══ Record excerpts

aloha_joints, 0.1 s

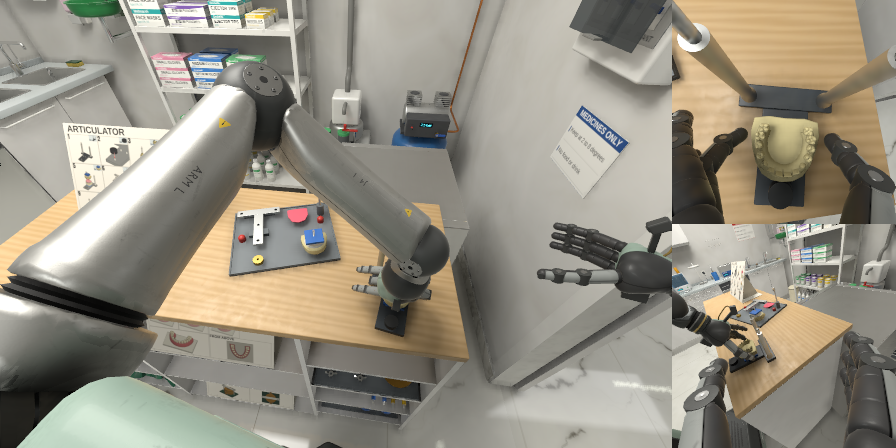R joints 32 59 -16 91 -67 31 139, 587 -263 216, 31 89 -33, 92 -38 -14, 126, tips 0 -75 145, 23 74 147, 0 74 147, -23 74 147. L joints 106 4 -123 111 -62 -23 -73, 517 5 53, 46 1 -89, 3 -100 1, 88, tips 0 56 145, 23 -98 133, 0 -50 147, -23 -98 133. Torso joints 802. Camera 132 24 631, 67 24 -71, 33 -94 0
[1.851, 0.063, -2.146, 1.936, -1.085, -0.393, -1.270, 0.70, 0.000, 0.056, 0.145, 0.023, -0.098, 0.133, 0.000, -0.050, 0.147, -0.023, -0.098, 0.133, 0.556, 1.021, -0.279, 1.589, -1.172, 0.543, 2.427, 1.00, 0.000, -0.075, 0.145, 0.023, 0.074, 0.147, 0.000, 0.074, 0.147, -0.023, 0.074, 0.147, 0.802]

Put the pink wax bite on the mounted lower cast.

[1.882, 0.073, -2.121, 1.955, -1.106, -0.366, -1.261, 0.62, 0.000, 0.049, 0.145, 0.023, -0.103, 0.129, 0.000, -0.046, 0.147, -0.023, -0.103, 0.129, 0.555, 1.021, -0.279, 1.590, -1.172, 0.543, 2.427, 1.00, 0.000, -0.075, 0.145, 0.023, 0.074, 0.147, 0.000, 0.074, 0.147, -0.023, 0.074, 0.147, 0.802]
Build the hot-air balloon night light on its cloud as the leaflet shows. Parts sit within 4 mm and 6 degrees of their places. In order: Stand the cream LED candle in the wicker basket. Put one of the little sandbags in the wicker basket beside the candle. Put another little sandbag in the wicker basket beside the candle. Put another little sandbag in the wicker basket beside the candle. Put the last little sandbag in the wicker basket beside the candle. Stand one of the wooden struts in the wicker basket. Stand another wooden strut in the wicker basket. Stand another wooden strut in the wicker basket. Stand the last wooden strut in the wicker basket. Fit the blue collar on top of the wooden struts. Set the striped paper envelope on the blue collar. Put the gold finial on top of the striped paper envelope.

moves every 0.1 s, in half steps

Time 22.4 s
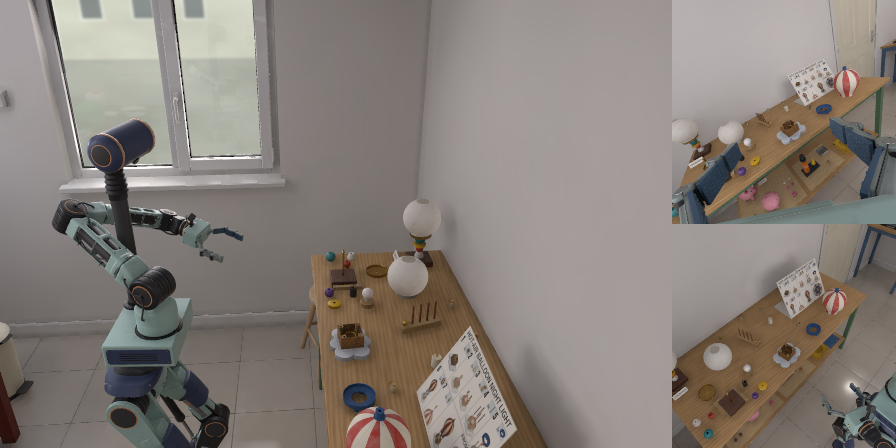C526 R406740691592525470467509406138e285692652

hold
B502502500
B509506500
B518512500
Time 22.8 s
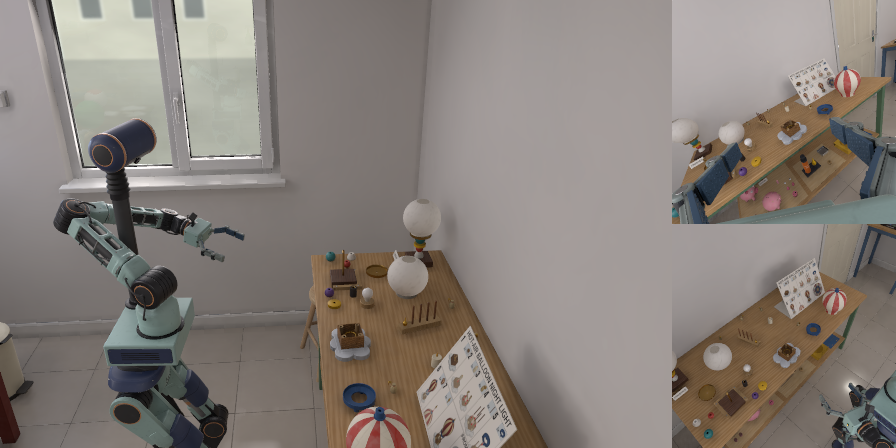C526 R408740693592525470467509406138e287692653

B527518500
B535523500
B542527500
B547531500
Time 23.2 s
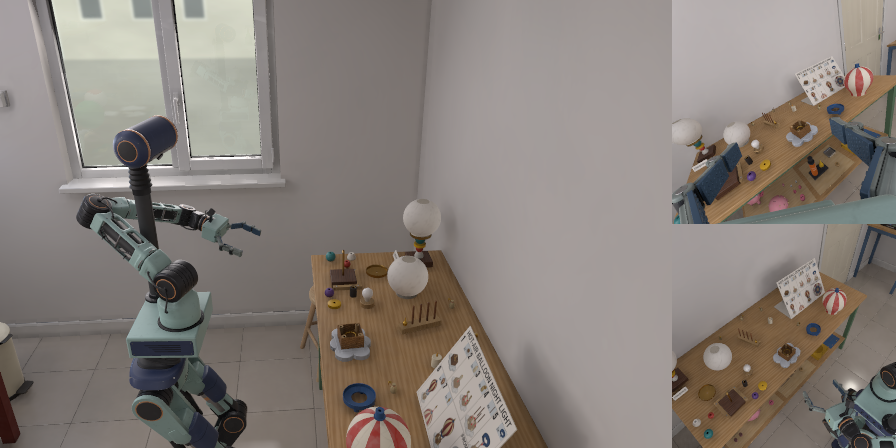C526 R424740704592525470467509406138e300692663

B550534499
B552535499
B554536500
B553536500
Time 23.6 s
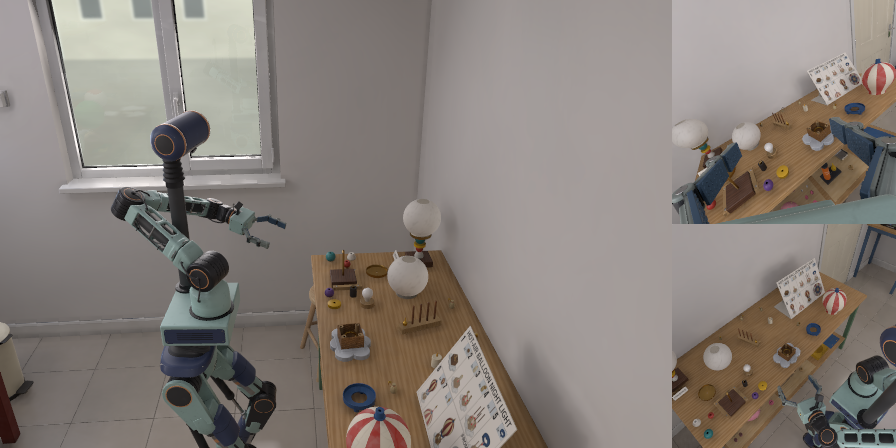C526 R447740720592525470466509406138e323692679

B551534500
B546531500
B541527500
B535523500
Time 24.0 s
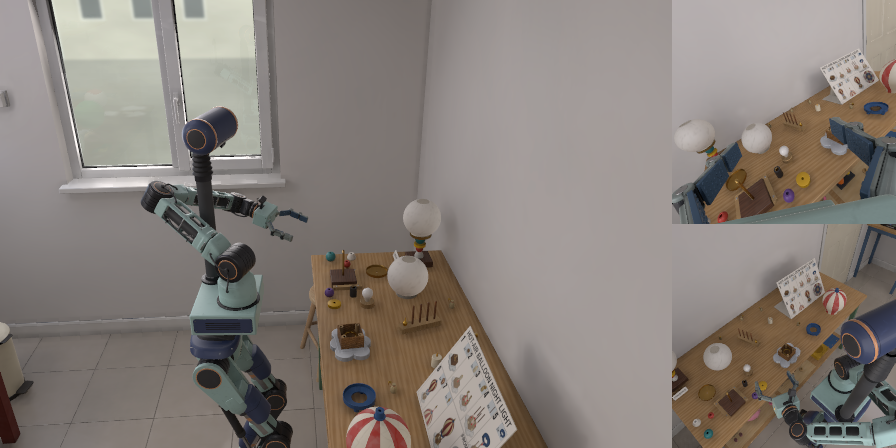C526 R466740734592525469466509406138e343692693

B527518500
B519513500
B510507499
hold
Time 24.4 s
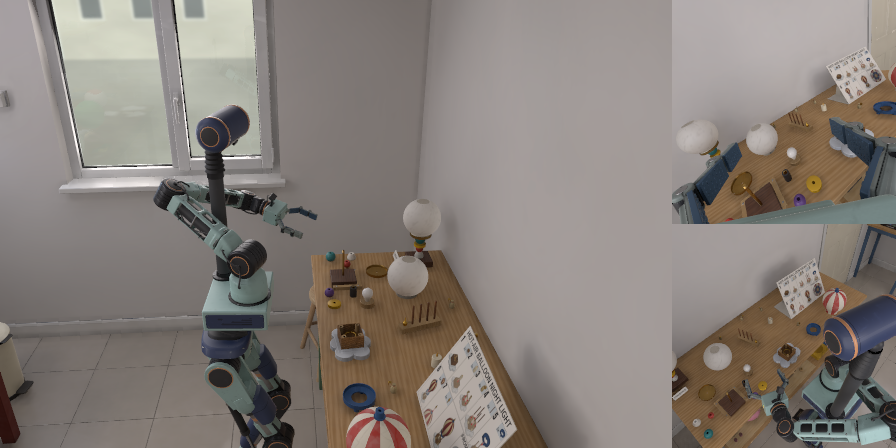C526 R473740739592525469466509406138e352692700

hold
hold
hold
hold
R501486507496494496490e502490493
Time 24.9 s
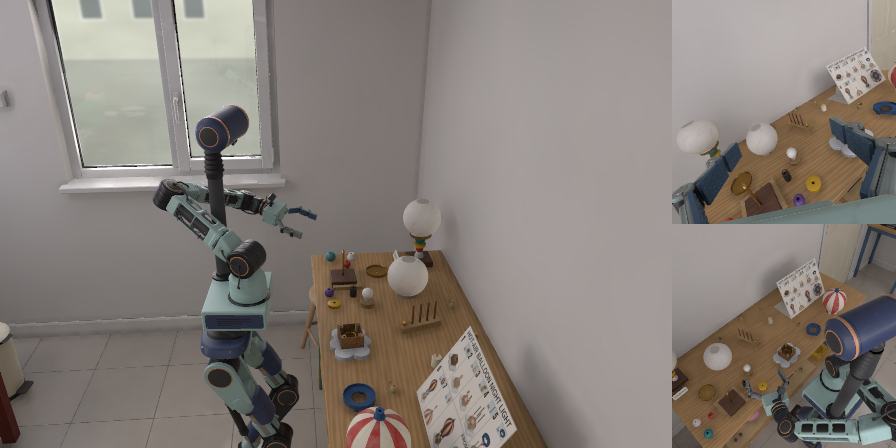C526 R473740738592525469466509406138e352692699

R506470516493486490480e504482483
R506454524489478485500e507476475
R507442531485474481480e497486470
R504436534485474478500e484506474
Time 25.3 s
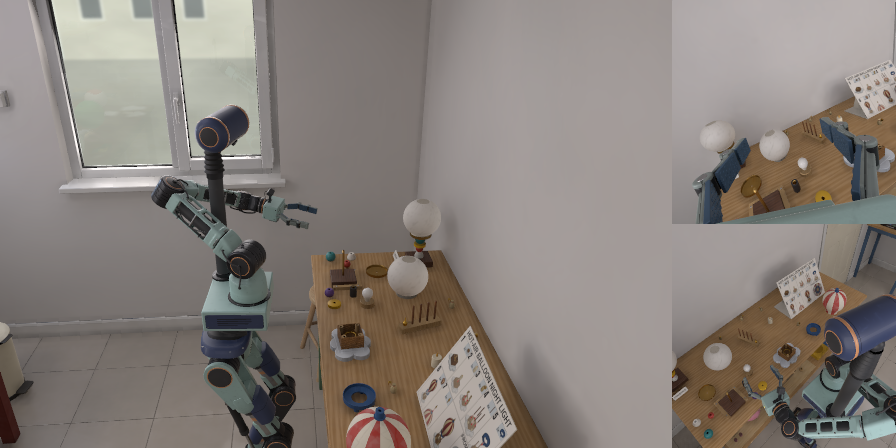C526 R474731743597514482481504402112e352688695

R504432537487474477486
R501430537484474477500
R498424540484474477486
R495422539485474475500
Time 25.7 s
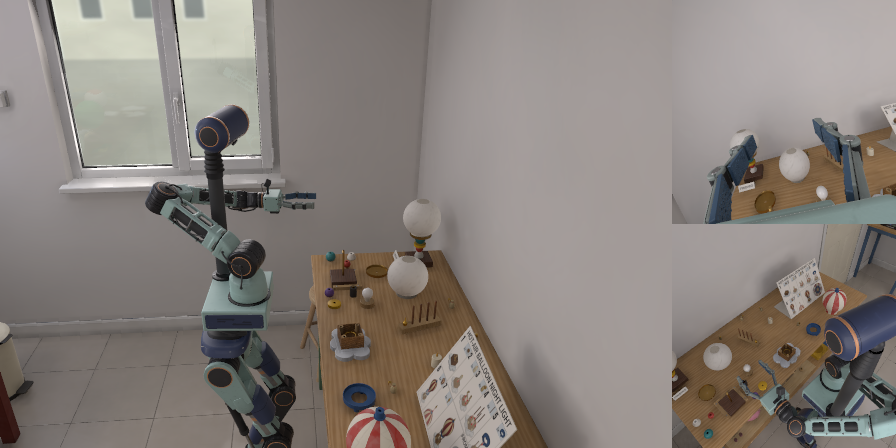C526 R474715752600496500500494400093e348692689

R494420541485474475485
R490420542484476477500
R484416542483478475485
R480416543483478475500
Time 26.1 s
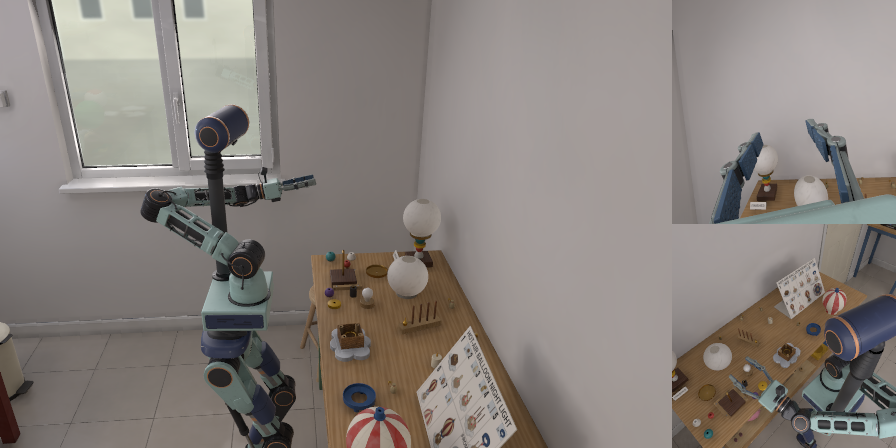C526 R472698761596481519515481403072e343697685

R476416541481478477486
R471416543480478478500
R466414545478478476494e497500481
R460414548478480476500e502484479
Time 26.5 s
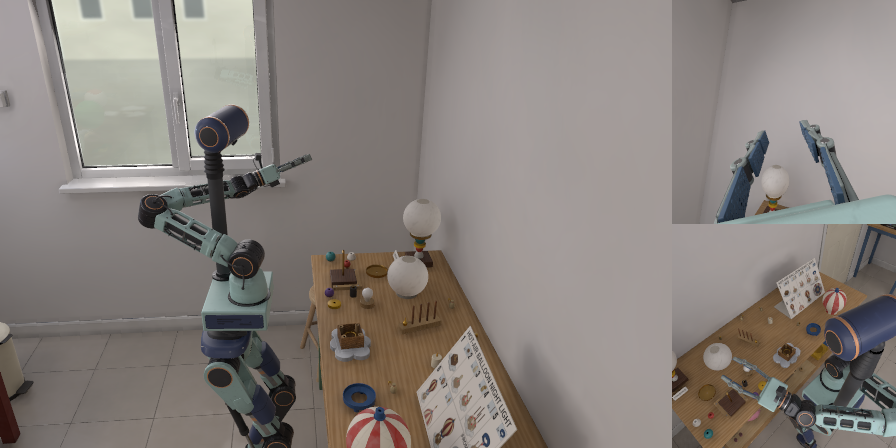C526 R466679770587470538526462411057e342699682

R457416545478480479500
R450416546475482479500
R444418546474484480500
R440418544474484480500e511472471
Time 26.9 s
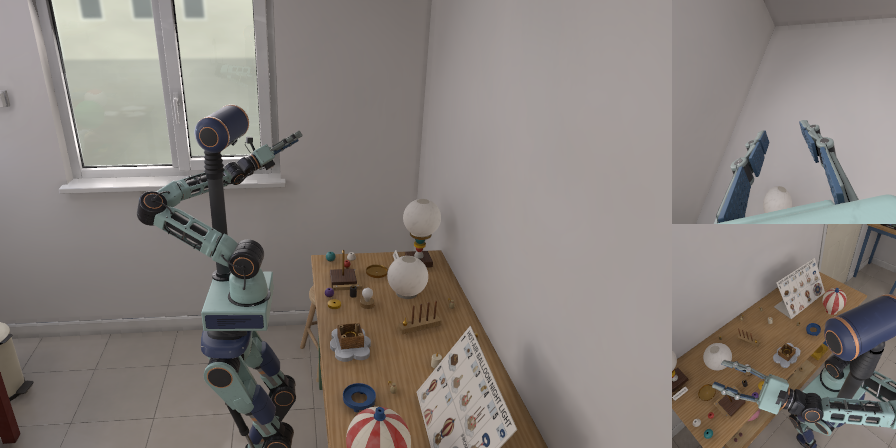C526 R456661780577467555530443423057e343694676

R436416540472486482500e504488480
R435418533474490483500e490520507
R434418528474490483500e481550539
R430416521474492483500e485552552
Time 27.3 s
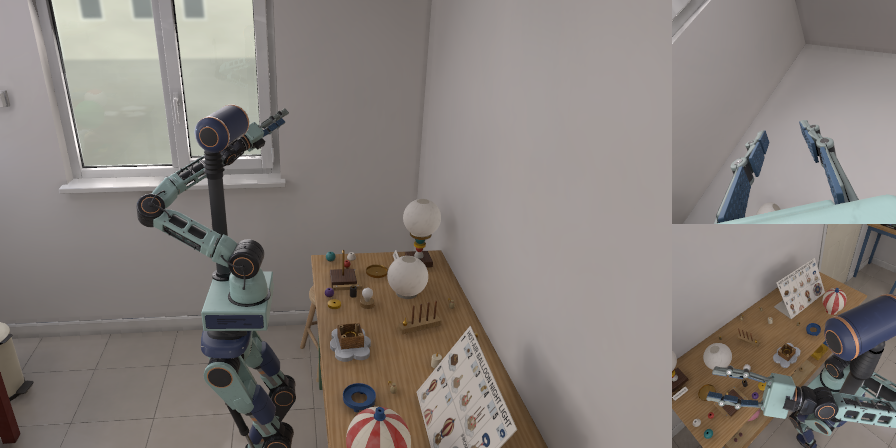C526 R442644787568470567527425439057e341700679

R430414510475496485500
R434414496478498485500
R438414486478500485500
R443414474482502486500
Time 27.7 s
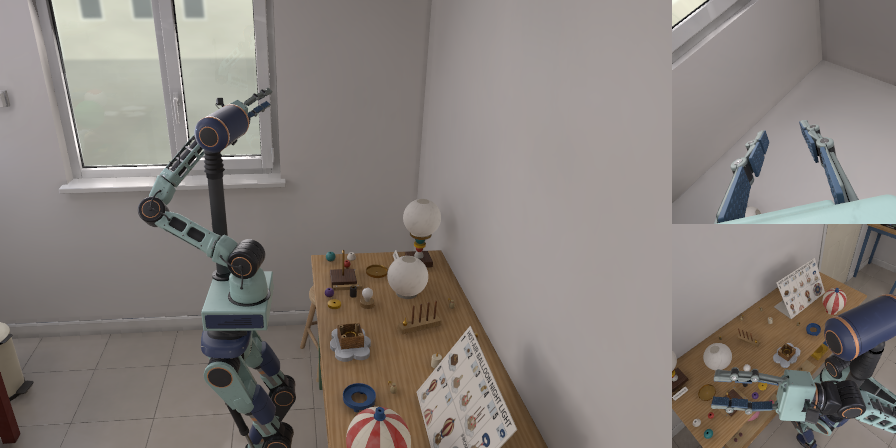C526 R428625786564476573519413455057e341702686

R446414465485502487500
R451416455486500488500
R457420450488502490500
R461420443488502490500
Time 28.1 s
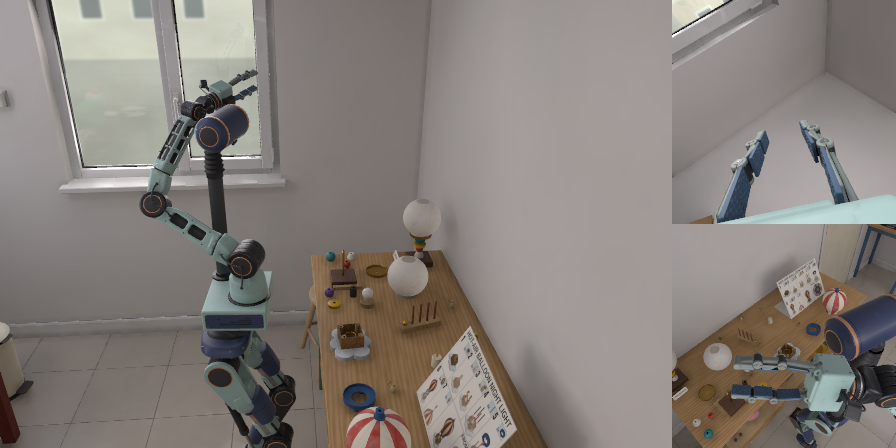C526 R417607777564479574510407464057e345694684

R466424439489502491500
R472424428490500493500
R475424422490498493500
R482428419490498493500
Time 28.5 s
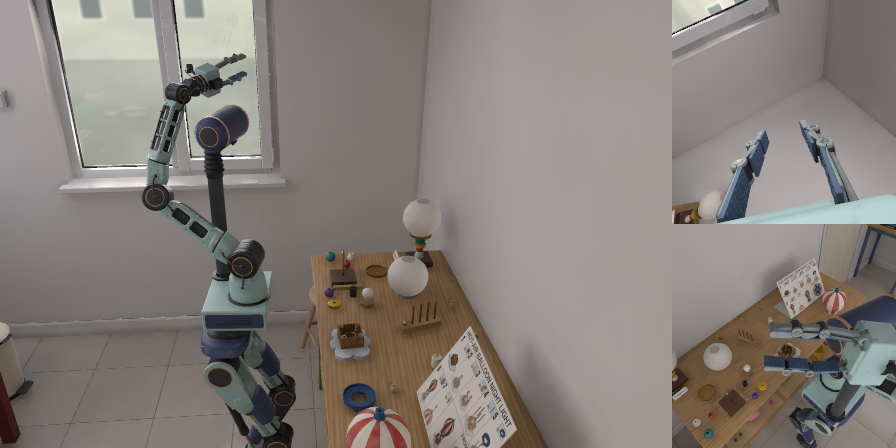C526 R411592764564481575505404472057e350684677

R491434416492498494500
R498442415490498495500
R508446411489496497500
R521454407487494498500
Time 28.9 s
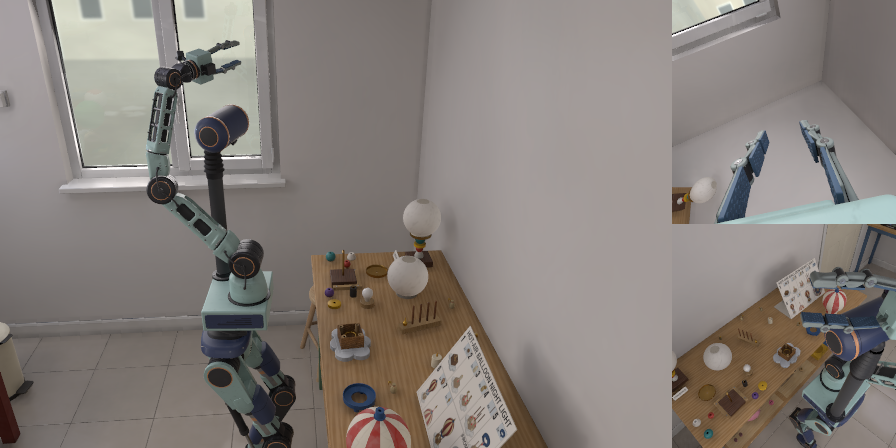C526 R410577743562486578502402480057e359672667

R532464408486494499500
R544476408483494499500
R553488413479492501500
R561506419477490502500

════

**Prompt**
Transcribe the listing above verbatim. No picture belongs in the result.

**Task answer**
aloha_joints, 0.1 s

R joints 32 59 -16 91 -67 31 139, 587 -263 216, 31 89 -33, 92 -38 -14, 126, tips 0 -75 145, 23 74 147, 0 74 147, -23 74 147. L joints 106 4 -123 111 -62 -23 -73, 517 5 53, 46 1 -89, 3 -100 1, 88, tips 0 56 145, 23 -98 133, 0 -50 147, -23 -98 133. Torso joints 802. Camera 132 24 631, 67 24 -71, 33 -94 0
[1.851, 0.063, -2.146, 1.936, -1.085, -0.393, -1.270, 0.70, 0.000, 0.056, 0.145, 0.023, -0.098, 0.133, 0.000, -0.050, 0.147, -0.023, -0.098, 0.133, 0.556, 1.021, -0.279, 1.589, -1.172, 0.543, 2.427, 1.00, 0.000, -0.075, 0.145, 0.023, 0.074, 0.147, 0.000, 0.074, 0.147, -0.023, 0.074, 0.147, 0.802]

Put the pink wax bite on the mounted lower cast.

[1.882, 0.073, -2.121, 1.955, -1.106, -0.366, -1.261, 0.62, 0.000, 0.049, 0.145, 0.023, -0.103, 0.129, 0.000, -0.046, 0.147, -0.023, -0.103, 0.129, 0.555, 1.021, -0.279, 1.590, -1.172, 0.543, 2.427, 1.00, 0.000, -0.075, 0.145, 0.023, 0.074, 0.147, 0.000, 0.074, 0.147, -0.023, 0.074, 0.147, 0.802]
Build the hot-air balloon night light on its cloud as the leaflet shows. Parts sit within 4 mm and 6 degrees of their places. In order: Stand the cream LED candle in the wicker basket. Put one of the little sandbags in the wicker basket beside the candle. Put another little sandbag in the wicker basket beside the candle. Put another little sandbag in the wicker basket beside the candle. Put the last little sandbag in the wicker basket beside the candle. Stand one of the wooden struts in the wicker basket. Stand another wooden strut in the wicker basket. Stand another wooden strut in the wicker basket. Stand the last wooden strut in the wicker basket. Fit the blue collar on top of the wooden struts. Set the striped paper envelope on the blue collar. Put the gold finial on top of the striped paper envelope.

moves every 0.1 s, in half steps

Time 22.4 s
C526 R406740691592525470467509406138e285692652

hold
B502502500
B509506500
B518512500
Time 22.8 s
C526 R408740693592525470467509406138e287692653

B527518500
B535523500
B542527500
B547531500
Time 23.2 s
C526 R424740704592525470467509406138e300692663

B550534499
B552535499
B554536500
B553536500
Time 23.6 s
C526 R447740720592525470466509406138e323692679

B551534500
B546531500
B541527500
B535523500
Time 24.0 s
C526 R466740734592525469466509406138e343692693

B527518500
B519513500
B510507499
hold
Time 24.4 s
C526 R473740739592525469466509406138e352692700

hold
hold
hold
hold
R501486507496494496490e502490493
Time 24.9 s
C526 R473740738592525469466509406138e352692699

R506470516493486490480e504482483
R506454524489478485500e507476475
R507442531485474481480e497486470
R504436534485474478500e484506474
Time 25.3 s
C526 R474731743597514482481504402112e352688695

R504432537487474477486
R501430537484474477500
R498424540484474477486
R495422539485474475500
Time 25.7 s
C526 R474715752600496500500494400093e348692689

R494420541485474475485
R490420542484476477500
R484416542483478475485
R480416543483478475500
Time 26.1 s
C526 R472698761596481519515481403072e343697685

R476416541481478477486
R471416543480478478500
R466414545478478476494e497500481
R460414548478480476500e502484479
Time 26.5 s
C526 R466679770587470538526462411057e342699682

R457416545478480479500
R450416546475482479500
R444418546474484480500
R440418544474484480500e511472471
Time 26.9 s
C526 R456661780577467555530443423057e343694676

R436416540472486482500e504488480
R435418533474490483500e490520507
R434418528474490483500e481550539
R430416521474492483500e485552552
Time 27.3 s
C526 R442644787568470567527425439057e341700679

R430414510475496485500
R434414496478498485500
R438414486478500485500
R443414474482502486500
Time 27.7 s
C526 R428625786564476573519413455057e341702686

R446414465485502487500
R451416455486500488500
R457420450488502490500
R461420443488502490500
Time 28.1 s
C526 R417607777564479574510407464057e345694684

R466424439489502491500
R472424428490500493500
R475424422490498493500
R482428419490498493500
Time 28.5 s
C526 R411592764564481575505404472057e350684677

R491434416492498494500
R498442415490498495500
R508446411489496497500
R521454407487494498500
Time 28.9 s
C526 R410577743562486578502402480057e359672667

R532464408486494499500
R544476408483494499500
R553488413479492501500
R561506419477490502500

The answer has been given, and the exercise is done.